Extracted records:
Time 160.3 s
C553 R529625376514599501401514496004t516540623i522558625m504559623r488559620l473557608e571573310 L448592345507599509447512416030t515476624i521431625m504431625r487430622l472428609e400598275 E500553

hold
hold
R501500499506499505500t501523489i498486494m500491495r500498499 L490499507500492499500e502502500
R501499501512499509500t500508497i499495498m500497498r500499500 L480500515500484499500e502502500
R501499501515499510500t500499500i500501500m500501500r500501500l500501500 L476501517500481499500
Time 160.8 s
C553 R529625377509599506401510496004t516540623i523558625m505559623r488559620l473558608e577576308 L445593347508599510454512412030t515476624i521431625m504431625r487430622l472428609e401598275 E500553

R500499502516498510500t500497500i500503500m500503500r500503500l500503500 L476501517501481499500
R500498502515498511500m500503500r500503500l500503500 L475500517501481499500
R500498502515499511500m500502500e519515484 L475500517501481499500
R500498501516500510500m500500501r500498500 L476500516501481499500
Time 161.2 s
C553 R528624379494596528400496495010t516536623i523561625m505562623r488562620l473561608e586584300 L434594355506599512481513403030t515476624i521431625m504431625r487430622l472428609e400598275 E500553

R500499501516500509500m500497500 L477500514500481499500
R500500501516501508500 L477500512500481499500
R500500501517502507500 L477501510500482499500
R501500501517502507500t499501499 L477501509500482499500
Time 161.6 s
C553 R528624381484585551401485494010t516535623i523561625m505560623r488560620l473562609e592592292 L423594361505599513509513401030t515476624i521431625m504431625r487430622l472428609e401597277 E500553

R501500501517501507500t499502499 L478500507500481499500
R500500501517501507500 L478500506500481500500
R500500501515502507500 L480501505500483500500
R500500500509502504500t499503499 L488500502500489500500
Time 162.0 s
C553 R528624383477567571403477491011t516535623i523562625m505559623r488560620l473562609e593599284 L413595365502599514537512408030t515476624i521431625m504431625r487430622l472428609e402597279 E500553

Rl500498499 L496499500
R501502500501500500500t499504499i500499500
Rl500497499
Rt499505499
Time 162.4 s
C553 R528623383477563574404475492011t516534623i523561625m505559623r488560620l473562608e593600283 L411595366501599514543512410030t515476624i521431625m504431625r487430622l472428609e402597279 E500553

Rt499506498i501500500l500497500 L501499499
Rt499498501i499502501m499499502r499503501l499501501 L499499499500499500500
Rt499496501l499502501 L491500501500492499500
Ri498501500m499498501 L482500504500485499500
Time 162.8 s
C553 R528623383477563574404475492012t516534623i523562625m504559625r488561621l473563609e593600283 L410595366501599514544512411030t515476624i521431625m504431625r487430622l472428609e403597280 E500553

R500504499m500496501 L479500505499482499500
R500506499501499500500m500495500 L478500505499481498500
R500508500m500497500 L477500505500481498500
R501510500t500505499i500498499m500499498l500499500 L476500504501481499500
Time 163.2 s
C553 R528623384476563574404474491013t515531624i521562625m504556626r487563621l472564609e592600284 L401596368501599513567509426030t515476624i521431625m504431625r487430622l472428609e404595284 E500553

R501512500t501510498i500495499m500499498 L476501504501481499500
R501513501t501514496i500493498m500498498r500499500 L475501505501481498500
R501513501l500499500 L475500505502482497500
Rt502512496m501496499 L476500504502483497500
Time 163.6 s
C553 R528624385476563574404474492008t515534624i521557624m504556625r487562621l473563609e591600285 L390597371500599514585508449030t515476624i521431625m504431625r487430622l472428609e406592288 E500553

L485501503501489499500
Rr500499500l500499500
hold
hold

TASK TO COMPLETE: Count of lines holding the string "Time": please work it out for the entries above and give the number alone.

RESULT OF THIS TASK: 9